Они не были гигантами — всего раза в полтора больше обыкновенного человека, но вид их потрясал, вызывая неодолимое желание отвернуться и зажмуриться. Голый безволосый горбун, из чьих тощих ягодиц вместо ног росли две волосатые шестипалые руки; огромный глаз на лягушачьих ластах подрагивал змееподобными ресницами; жирный червь, извиваясь, подминал под белесое брюхо седые волосы равнины — и следом за ним оставалась мертвая плешь, глянцево отсвечивающая под луной; коренастый мужчина без лица, у которого вместо гениталий вызывающе торчала ладонь с растопыренными обрубками, а изъязвленная грудь вздувалась бочонком; смеющиеся женщины, на телах которых выпячивались многочисленные сосцы, ронявшие редкие млечно-матовые капли, прожигавшие землю у женщин под босыми ногами…
А рев все не умолкал.
Михал и Ян переглянулись, не сговариваясь, заслонили собой Терезу и шагнули навстречу Стражам.

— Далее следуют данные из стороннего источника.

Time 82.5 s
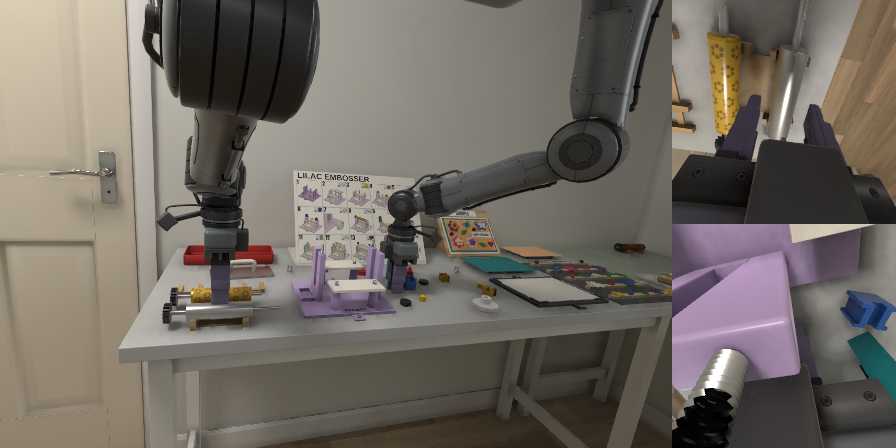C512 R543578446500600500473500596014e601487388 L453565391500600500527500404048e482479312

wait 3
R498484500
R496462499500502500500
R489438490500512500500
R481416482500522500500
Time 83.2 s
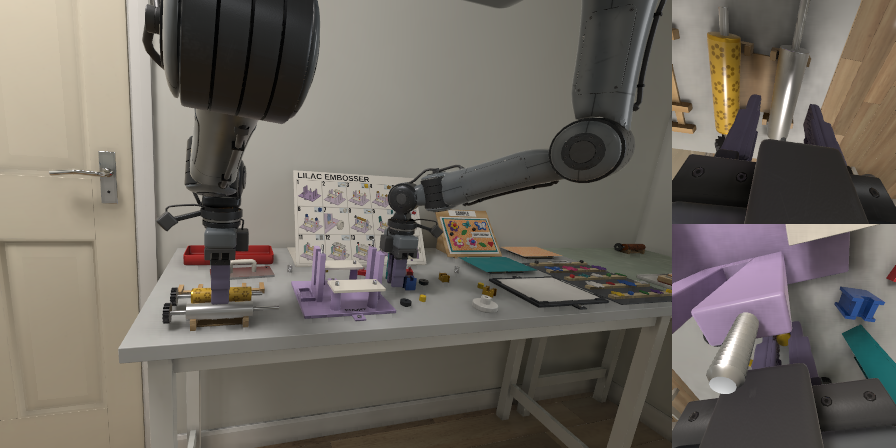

Через мгновение Марте почти ничего не стало видно — мутная перхоть тучей поднялась с седых волос равнины и заслонила от нее схватку Самуиловых пасынков с дьявольскими Стражами. Вглядываясь до рези в глазах, женщина видела только ближайших к ней безумцев, затоптавшихся на месте, вновь принявшихся бесцельно разбредаться в пяти шагах от спасительных ворот… Тереза гнала их к сестре, но не успевала: как только она умудрялась повернуть в нужном направлении одного — другой тут же сворачивал в сторону или начинал ходить по кругу.
Пронзительный вой взвился совсем рядом с Мартой, смерчем поднимаясь к отшатнувшемуся небу; женщина попятилась, прижавшись боком к металлу ворот, теплому, как человеческое тело — и седой волк, мимоходом потершись о ее ноги, кинулся к проданным душам. Цепь, растущую из него, волк зажал в зубах и время от времени дергал, словно пытаясь противостоять незаметному для посторонних напору. Коротко рыкнув на Терезу, волк понесся вокруг безумцев, со сноровкой опытной пастушьей собаки сбивая их в стадо, тычась лбом в бедра и немедленно отскакивая… Гаркловский вовкулак глухо рычал, и Марта не знала: пугает ли он безумцев или просто боль от натягивавшейся цепи вырывала из волчьего горла эту хриплую дань нестерпимой муке.
Из пульсирующей тучи, окутавшей побоище, до половины выполз слизистый червь, собираясь двинуться к воротам, но рядом с ним мелькнул драгунский палаш, рассекая кольчатое тело надвое, натрое… части червя судорожно извивались, расползаясь в разные стороны, на одну из них смаху налетел Седой, рванул клыками, выпустив на миг свою цепь — остальные обрубки задергались и вспыхнули черным пламенем, когда в клубящейся перхоти взметнулись агатовые четки аббата.
Цепь Седого внезапно перекрутилась, охватив горло волка, и вместо рыка прозвучал отчаянный скулеж. Марта уже готова была броситься к вовкулаку, оставив ворота на произвол судьбы; то же самое, казалось, собиралась сделать и Тереза, но ей мешали сбившиеся в кучу безумцы, наконец направившиеся к выходу и перекрывшие дорогу краковской купчихе. Когда чья-то рука легла Марте на плечо, останавливая женщину, она не сразу сообразила, что никаких рук рядом с ней нет и быть не должно — и некоторое время тупо смотрела на обожженное предплечье, протянувшееся прямо из воздуха.
Она никогда не видела собственного появления в чужой душе; и поэтому не знала, на что это похоже.